Metadata and the Semantic Web
Today I've got an automated e-mail from a software called "Link Manager", telling me that a hyperlink inside one of the books I've published on docs.sun.com isn't valid any more and should be replaced or removed.
This is a nice and welcome service, provided by an external (external to my book text) program. I had to register the book right before publishing, so the Link Manager software did know about the book and the hyperlinks within the text.
Now, there are millions of text documents, online and offline, published on the web or in an intranet, or not published at all, and they all contain information that needs to be kept up to date. Wouldn't it be good to have a type of Link Manager service built into every document? A function that automatically cares for all the information inside your text documents?
How often did you think, while writing a paragraph: "This reference certainly will expire some day, so I must come back here regularly and have a look."
Or you might have a comparison chart with data that will be different in some years, still you want to publish the chart now and not be forced to update it manually ever so often.
And the "Link Manager" service can be valuable far beyond caring for hyperlinks. How often do you write a paragraph and think: "Here I must ask person ABC if this is really right, and there I will insert an image of XYZ as soon as I get one that is free to use", and so on.
Currently, you can insert a note into your text, but this doesn't look good, and it is of no big help if your documents contain many thousand notes. What we need is a method of attaching additional structured information to any text. Information that is visible to tools software, or by request of the user, but that is normally hidden from the human reader.
For a hyperlink in your text, you would need additional information about date and time of insertion, date and time of next validation, may be alternative link to be used in case the original expired, source of the information, may be copyright information and license, author contact information, and much more.
With all these information, it would be possible to have some software tool scanning your documents regularly, checking if everything is OK, changing what is allowed to be changed automatically, or reporting problems to your attention.
Of course, those methods only work on open standard formatted documents, as ODF, and the meta data must be attached following an open standard, too.
Fortunately, such open standards exist. The meta data format is proposed by OASIS.
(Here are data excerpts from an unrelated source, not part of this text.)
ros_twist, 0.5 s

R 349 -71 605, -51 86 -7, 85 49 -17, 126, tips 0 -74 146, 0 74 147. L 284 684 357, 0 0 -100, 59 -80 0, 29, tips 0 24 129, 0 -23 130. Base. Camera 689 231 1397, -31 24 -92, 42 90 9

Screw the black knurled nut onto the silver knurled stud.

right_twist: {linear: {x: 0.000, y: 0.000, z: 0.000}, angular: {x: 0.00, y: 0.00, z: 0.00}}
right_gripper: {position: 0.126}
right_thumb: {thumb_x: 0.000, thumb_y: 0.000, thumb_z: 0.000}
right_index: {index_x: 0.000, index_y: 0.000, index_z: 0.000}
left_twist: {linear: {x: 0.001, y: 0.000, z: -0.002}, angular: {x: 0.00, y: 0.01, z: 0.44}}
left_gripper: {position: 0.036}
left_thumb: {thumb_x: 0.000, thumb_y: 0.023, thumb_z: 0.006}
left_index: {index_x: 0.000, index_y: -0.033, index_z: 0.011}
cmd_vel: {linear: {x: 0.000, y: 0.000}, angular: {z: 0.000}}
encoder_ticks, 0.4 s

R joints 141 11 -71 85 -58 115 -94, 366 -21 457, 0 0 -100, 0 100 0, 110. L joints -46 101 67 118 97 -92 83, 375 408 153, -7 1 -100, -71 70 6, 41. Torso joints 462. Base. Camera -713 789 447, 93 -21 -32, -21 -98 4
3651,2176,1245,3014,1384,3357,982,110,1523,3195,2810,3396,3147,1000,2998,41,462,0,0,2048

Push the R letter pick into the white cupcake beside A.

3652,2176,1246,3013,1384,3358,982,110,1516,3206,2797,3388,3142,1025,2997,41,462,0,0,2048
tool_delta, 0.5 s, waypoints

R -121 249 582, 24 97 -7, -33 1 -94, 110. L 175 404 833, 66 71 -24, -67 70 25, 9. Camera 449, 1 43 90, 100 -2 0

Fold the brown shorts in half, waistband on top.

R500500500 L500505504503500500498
If you are into technical writing, publishing documentations, you will need standardized metadata in your documents. Every document should have a feedback link, and creation data, page count, copyright information, and more. In Writer, just click Tools > Bibliography Database to see how you can input and edit metadata today. The method used in OpenOffice.org to link to the bibliography database was just a very first step, using proven and available technology, on the road to real RDF metadata. Entering and editing metadata will certainly be more comfortable later.
Many software visionaries and engineers are working on metadata standards, for example using Dublin Core technology, or other developments as in SKOS (Simple Knowledge Organization System).
The OpenOffice.org software is already prepared for meta data, see the Blog entry by Svante Schubert and the presentation he held at the OpenOffice.org Conference 2007 in Barcelona.
So, OpenOffice.org is prepared to handle meta data in open standard documents, as proposed in the RDF specification.
As you can see from the comments to Svante's blog, the meta data support is a hot topic. Be prepared to meet some dragons here.
This is because there is enormous potential with metadata. Clever designed metadata can transform your text documents, spreadsheets, presentations into almost everything. Using metadata and special metadata aware hardware and software, your web based documents can be used to automate almost every aspect of your reader's life. The automatic programming of video recorders is just the least intrusive effect. A multitude of services can be developed to build upon the metadata, and the financial aspects might look like the next virtual gold rush.
Time will tell. Click the Semantic Web logo to read more about the future of the web.
A nice magazine article by Tim Berners-Lee, the "inventor of the World Wide Web", and others is here. By the way, that old magazine text shows the need of more intelligent link managers: It names an URL of a web page that contains some meta tags, but if you browse to that URL, you find that this page meanwhile got changed by its owner. It's a pity: The owner had no metadata tag sticked automatically onto his web page reminding him that the URL is used in an example about meta tags. In a perfect world, he would have registered his web page to a metadata maintaining service that would have told him that another registered web page links to this web page.
And be happy that your ODF documents will not become outdated. ODF is an open standard, a good citizen of the World Wide Web.